This River Ouse is in Yorkshire and flows through York itself; it’s the sixth longest river in the country (when it’s length includes that of the River Ure of which it is a continuation) and has many tributaries, including the Aire, the Derwent, the Don, the Foss, the Nidd, the Rother, the Swale, the Ure and the Wharfe. No-one really knows the meaning of the name, Ouse, and it maybe Celtic in origin, or even older and may mean ‘water’.
When I hear the name Ouse, I always think of the River Great Ouse in Cambridgeshire which I knew very well as a child. ‘My’ River Ouse is longer than the Yorkshire river, it’s the fourth longest in the country, and the River Cam which flows through Cambridge where I used to live is a tributary of it. There is also a River Little Ouse, which flows into the Great Ouse, and this waterway marks the division between the counties of Norfolk and Suffolk.
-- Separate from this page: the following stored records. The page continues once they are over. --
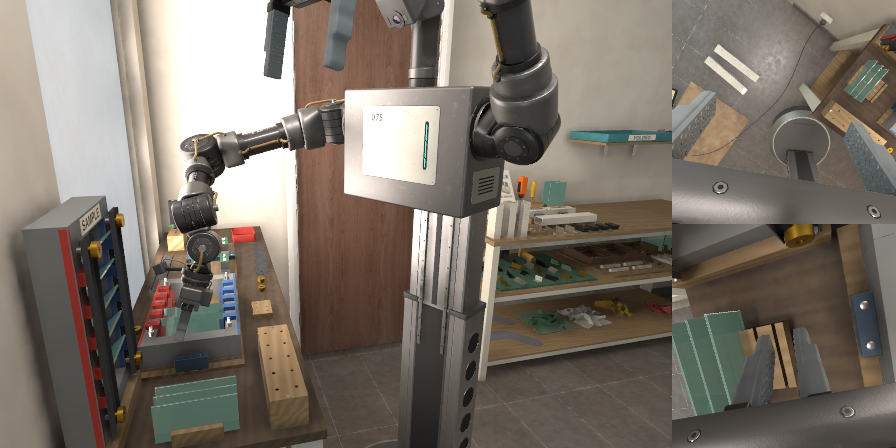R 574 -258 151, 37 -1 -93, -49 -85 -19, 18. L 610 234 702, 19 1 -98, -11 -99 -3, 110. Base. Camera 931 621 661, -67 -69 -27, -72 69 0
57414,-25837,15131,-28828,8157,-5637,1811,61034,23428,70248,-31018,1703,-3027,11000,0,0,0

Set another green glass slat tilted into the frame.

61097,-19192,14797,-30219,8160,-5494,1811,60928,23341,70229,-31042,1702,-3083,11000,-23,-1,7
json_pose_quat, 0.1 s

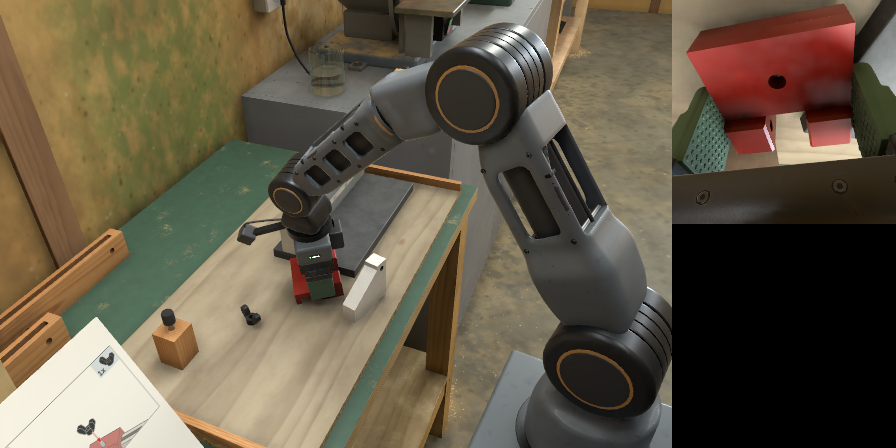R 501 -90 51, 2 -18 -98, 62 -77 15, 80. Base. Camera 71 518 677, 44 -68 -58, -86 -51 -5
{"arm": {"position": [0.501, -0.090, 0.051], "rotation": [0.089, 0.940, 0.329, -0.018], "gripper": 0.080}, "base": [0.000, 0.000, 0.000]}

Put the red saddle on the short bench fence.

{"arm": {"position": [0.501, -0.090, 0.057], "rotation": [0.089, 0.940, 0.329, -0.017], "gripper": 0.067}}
I didn’t realise that there is yet one other Ouse, one which flows into the sea at Newhaven, which has a strong family connection to me through my father-in-law who was born and lived there for many years before the war. One sad fact I found about this Sussex Ouse was that it is the river in which Virginia Woolf drowned herself in 1941.
Far away from these Rivers Ouse, is another Ouse, a tidal estuary in Shetland, and even further away, in Tasmania there is a tiny town of that name, Tasmania where my great-grandfather was born…. So many connections!